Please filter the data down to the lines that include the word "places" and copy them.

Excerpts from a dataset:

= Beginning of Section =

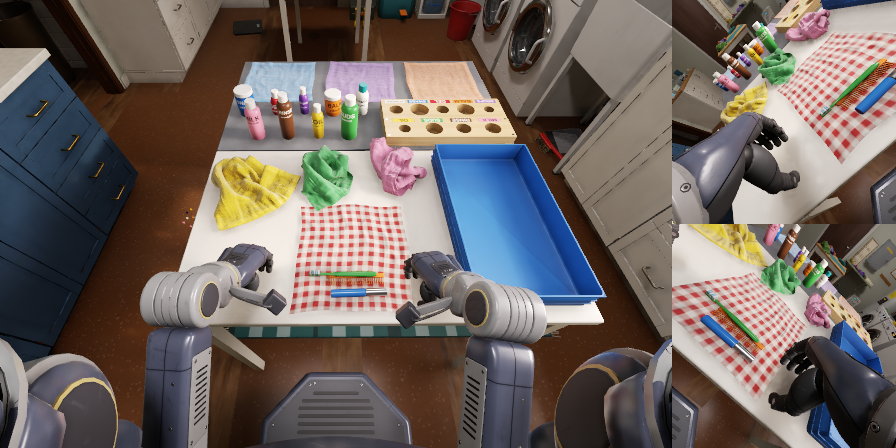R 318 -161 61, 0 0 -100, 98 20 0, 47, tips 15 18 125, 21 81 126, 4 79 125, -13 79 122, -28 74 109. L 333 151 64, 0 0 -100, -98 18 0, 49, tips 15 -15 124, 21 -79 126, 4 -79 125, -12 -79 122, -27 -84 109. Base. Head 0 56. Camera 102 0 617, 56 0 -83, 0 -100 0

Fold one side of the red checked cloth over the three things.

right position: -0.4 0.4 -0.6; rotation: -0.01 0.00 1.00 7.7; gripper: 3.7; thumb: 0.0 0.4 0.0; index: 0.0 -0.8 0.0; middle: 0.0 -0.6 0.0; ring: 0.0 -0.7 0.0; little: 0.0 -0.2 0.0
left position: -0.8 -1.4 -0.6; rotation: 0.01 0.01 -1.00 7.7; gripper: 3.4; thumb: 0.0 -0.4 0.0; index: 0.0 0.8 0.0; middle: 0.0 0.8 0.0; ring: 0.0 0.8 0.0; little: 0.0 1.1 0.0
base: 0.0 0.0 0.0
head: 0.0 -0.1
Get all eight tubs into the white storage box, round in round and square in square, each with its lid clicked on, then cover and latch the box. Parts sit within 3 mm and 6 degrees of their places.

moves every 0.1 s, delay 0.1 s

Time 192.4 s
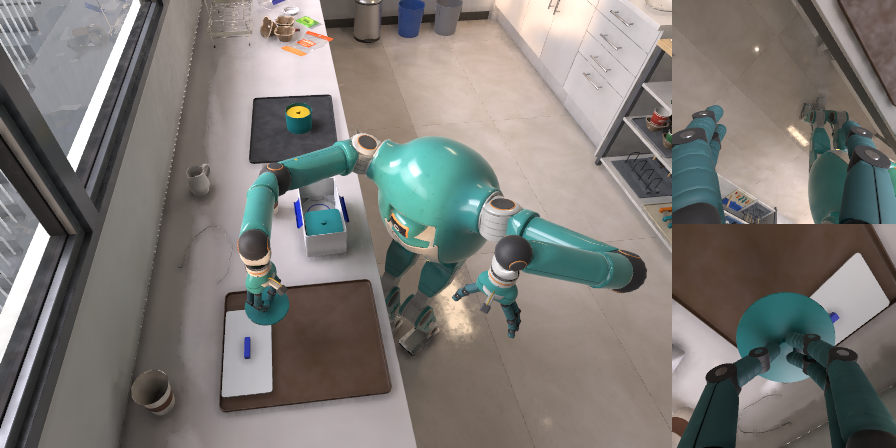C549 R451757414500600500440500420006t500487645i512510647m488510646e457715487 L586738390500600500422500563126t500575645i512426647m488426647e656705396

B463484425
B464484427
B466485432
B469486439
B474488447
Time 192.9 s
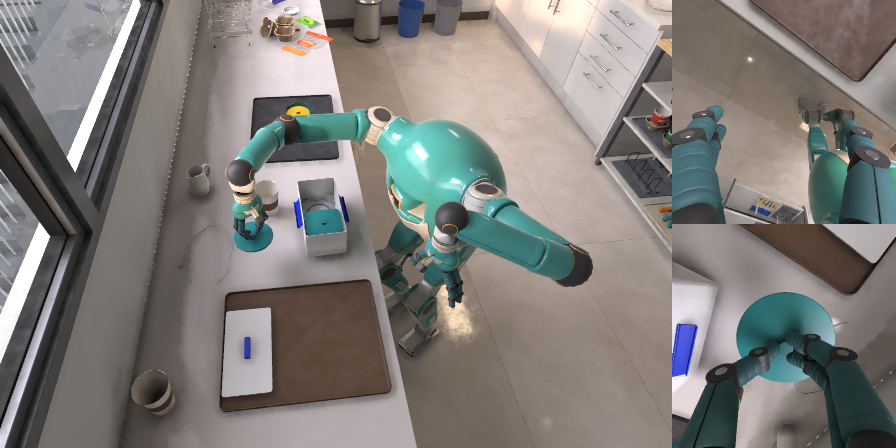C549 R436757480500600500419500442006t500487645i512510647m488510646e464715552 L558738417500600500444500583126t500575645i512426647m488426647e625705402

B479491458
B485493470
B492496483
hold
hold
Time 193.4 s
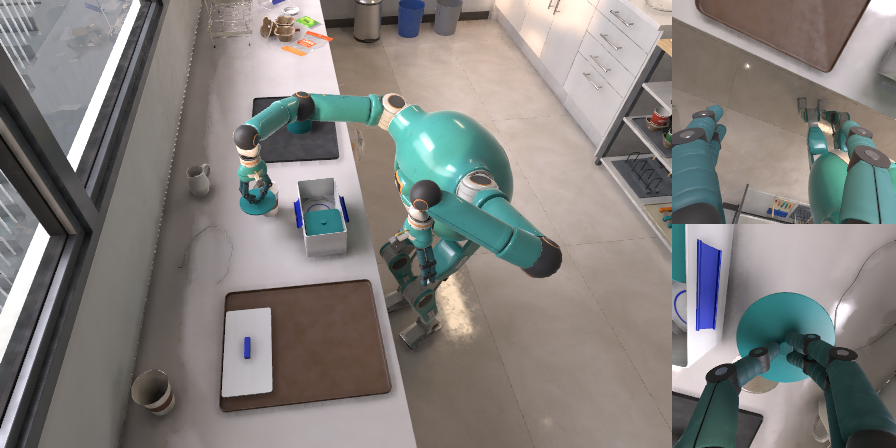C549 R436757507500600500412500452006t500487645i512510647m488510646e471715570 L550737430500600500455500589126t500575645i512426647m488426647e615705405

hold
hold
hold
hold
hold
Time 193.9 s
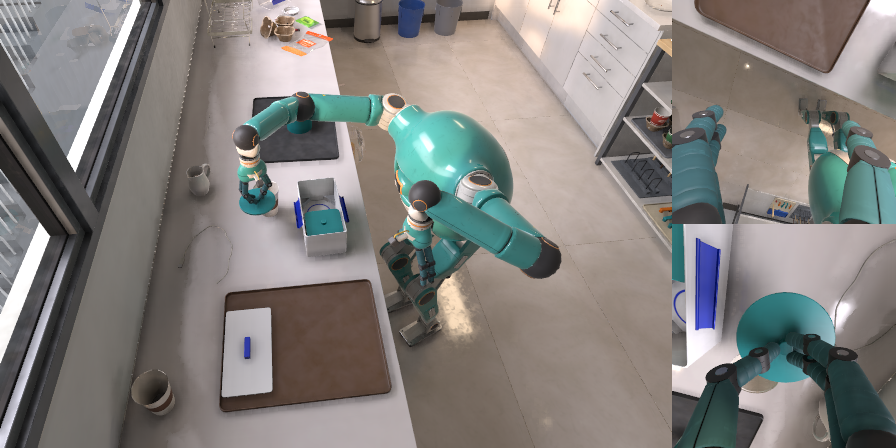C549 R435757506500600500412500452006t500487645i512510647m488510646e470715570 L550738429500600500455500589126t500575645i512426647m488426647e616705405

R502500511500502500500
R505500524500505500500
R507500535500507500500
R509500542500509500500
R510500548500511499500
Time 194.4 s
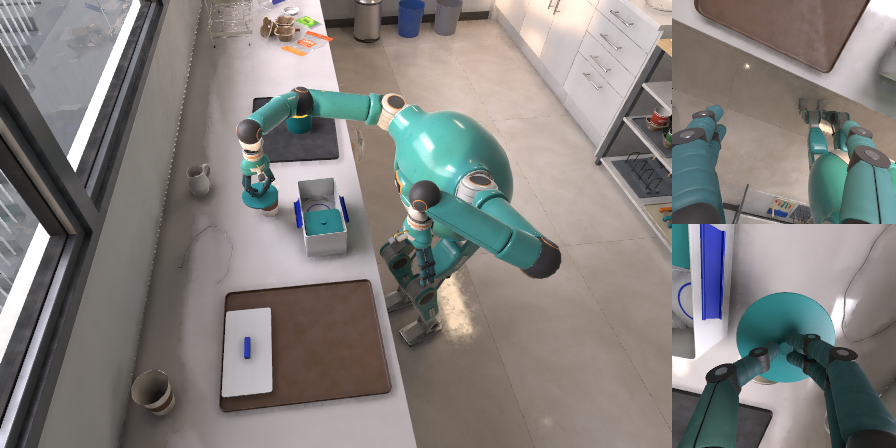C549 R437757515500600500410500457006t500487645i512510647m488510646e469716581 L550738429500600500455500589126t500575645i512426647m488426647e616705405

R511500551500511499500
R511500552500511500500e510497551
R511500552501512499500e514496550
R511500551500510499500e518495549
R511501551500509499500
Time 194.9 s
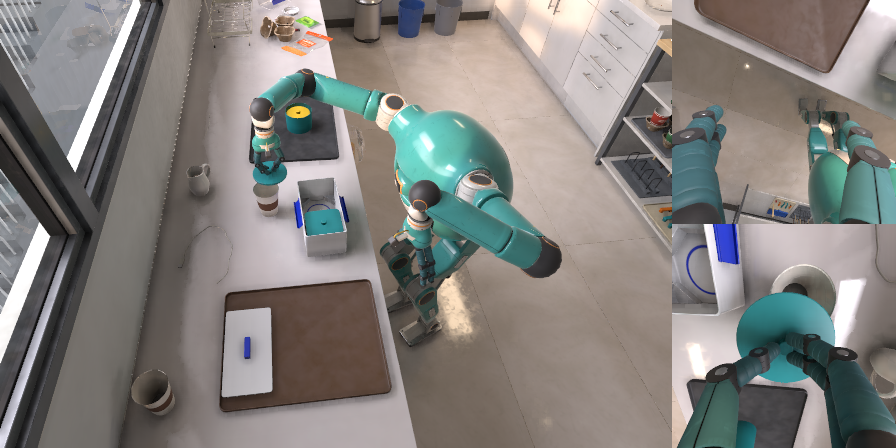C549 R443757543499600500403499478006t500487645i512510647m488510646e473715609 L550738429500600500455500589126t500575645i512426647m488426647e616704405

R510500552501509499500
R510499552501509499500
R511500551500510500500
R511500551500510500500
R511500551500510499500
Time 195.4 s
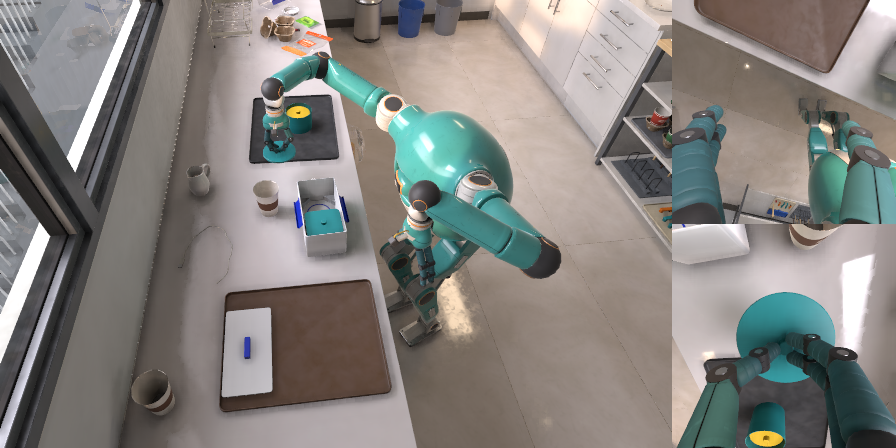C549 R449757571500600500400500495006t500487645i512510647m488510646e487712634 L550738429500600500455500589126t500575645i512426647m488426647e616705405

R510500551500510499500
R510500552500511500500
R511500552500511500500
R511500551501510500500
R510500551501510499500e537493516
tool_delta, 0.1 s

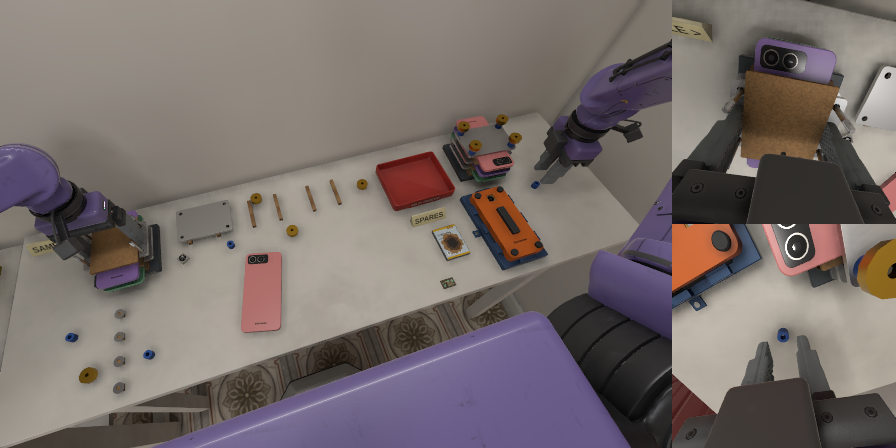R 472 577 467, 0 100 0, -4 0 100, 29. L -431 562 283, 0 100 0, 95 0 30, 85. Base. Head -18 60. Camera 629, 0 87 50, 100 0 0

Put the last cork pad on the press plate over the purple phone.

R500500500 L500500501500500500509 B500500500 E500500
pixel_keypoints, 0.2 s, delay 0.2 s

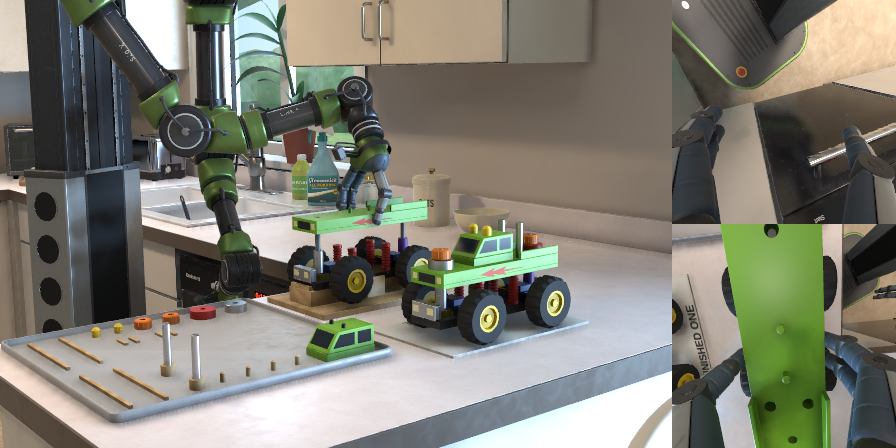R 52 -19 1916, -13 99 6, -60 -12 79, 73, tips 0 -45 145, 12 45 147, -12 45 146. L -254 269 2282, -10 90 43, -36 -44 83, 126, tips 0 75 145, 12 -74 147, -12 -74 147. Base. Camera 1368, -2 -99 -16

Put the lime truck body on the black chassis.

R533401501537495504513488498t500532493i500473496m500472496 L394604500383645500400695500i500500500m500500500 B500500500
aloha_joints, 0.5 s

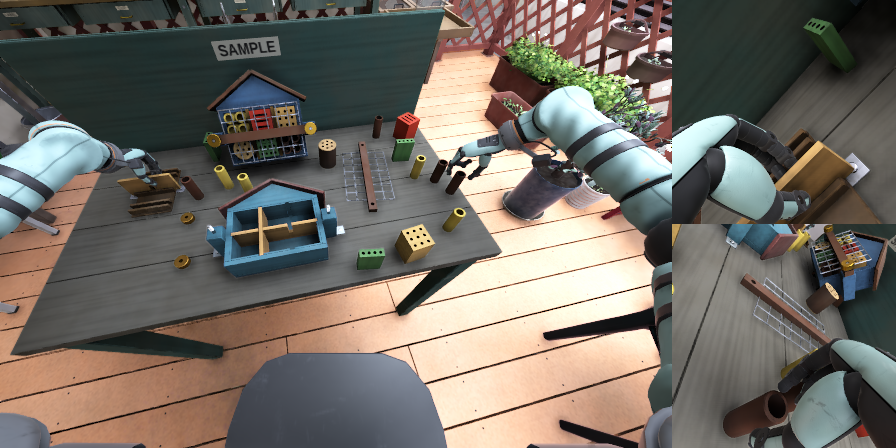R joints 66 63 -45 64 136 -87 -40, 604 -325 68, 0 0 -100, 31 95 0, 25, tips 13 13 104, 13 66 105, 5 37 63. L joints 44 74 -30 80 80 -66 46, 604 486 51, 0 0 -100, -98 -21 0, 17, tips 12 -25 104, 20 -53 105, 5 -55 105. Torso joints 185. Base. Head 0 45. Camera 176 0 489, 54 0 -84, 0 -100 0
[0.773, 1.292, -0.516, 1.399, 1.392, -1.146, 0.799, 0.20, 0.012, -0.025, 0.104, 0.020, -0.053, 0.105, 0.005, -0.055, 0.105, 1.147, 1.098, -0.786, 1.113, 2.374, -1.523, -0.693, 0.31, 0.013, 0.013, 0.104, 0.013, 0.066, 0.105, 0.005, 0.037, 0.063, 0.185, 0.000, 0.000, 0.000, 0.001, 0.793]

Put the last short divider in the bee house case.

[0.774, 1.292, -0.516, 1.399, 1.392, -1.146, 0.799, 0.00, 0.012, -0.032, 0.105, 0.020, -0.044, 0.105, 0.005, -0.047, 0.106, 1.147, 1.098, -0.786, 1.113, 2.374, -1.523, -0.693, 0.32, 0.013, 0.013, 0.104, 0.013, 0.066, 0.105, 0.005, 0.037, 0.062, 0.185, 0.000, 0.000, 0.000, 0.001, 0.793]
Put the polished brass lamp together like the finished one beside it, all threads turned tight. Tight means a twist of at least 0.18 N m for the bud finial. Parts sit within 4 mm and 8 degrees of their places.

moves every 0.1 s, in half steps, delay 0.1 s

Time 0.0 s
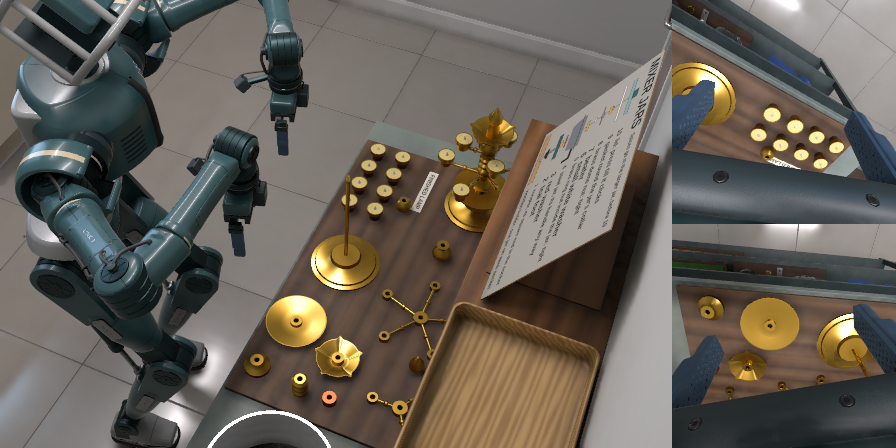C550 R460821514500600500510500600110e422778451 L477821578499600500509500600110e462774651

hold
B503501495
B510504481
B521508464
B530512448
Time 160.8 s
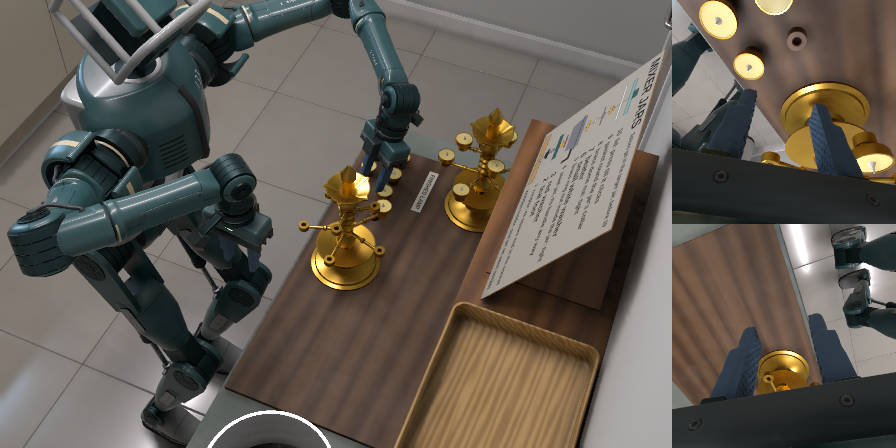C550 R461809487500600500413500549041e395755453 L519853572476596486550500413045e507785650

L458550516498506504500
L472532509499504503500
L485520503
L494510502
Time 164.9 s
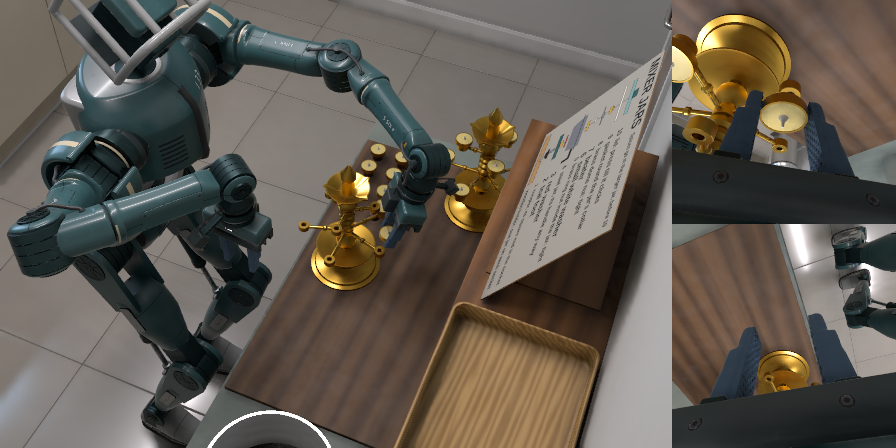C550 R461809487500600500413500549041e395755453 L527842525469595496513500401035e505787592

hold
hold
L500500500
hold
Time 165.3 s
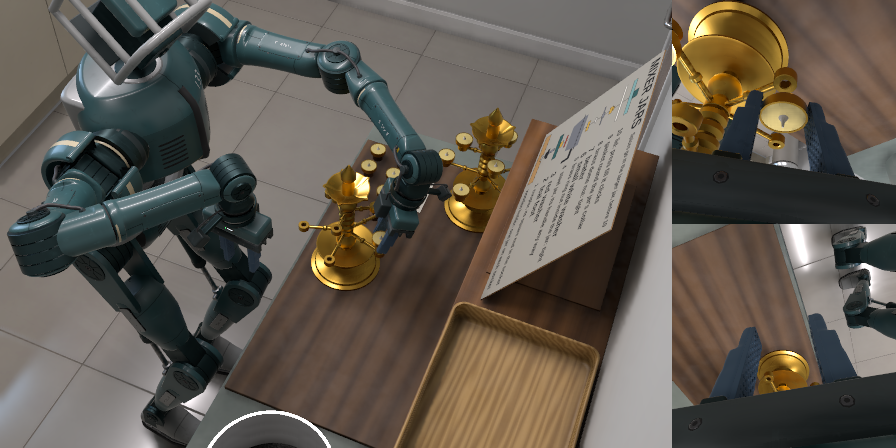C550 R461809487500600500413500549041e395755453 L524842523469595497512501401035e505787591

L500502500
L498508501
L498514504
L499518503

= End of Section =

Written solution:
Get all eight tubs into the white storage box, round in round and square in square, each with its lid clicked on, then cover and latch the box. Parts sit within 3 mm and 6 degrees of their places.
Put the polished brass lamp together like the finished one beside it, all threads turned tight. Tight means a twist of at least 0.18 N m for the bud finial. Parts sit within 4 mm and 8 degrees of their places.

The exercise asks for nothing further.